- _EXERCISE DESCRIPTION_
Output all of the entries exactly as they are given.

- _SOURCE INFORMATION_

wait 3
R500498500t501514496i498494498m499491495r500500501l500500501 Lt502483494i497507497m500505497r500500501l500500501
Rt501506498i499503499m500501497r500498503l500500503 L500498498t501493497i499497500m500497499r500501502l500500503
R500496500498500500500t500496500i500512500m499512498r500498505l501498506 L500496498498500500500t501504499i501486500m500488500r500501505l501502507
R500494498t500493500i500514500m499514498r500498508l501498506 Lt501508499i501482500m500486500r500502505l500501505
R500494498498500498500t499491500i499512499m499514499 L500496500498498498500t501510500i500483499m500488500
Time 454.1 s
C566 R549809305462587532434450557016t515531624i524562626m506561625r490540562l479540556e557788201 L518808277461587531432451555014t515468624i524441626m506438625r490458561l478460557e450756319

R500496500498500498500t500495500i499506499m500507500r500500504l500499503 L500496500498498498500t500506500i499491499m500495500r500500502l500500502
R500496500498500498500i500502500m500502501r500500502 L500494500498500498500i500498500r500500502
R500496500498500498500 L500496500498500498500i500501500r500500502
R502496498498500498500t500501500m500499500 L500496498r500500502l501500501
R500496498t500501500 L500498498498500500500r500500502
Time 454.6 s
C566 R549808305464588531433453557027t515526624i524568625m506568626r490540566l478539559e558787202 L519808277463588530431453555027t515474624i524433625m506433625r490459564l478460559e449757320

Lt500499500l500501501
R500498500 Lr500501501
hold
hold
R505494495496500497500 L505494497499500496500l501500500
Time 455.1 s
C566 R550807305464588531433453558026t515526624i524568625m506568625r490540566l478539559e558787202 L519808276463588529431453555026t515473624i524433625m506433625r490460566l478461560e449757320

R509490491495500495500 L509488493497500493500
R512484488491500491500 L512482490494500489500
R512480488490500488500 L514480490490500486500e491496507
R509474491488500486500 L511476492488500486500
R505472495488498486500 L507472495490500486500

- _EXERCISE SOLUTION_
wait 3
R500498500t501514496i498494498m499491495r500500501l500500501 Lt502483494i497507497m500505497r500500501l500500501
Rt501506498i499503499m500501497r500498503l500500503 L500498498t501493497i499497500m500497499r500501502l500500503
R500496500498500500500t500496500i500512500m499512498r500498505l501498506 L500496498498500500500t501504499i501486500m500488500r500501505l501502507
R500494498t500493500i500514500m499514498r500498508l501498506 Lt501508499i501482500m500486500r500502505l500501505
R500494498498500498500t499491500i499512499m499514499 L500496500498498498500t501510500i500483499m500488500
Time 454.1 s
C566 R549809305462587532434450557016t515531624i524562626m506561625r490540562l479540556e557788201 L518808277461587531432451555014t515468624i524441626m506438625r490458561l478460557e450756319

R500496500498500498500t500495500i499506499m500507500r500500504l500499503 L500496500498498498500t500506500i499491499m500495500r500500502l500500502
R500496500498500498500i500502500m500502501r500500502 L500494500498500498500i500498500r500500502
R500496500498500498500 L500496500498500498500i500501500r500500502
R502496498498500498500t500501500m500499500 L500496498r500500502l501500501
R500496498t500501500 L500498498498500500500r500500502
Time 454.6 s
C566 R549808305464588531433453557027t515526624i524568625m506568626r490540566l478539559e558787202 L519808277463588530431453555027t515474624i524433625m506433625r490459564l478460559e449757320

Lt500499500l500501501
R500498500 Lr500501501
hold
hold
R505494495496500497500 L505494497499500496500l501500500
Time 455.1 s
C566 R550807305464588531433453558026t515526624i524568625m506568625r490540566l478539559e558787202 L519808276463588529431453555026t515473624i524433625m506433625r490460566l478461560e449757320

R509490491495500495500 L509488493497500493500
R512484488491500491500 L512482490494500489500
R512480488490500488500 L514480490490500486500e491496507
R509474491488500486500 L511476492488500486500
R505472495488498486500 L507472495490500486500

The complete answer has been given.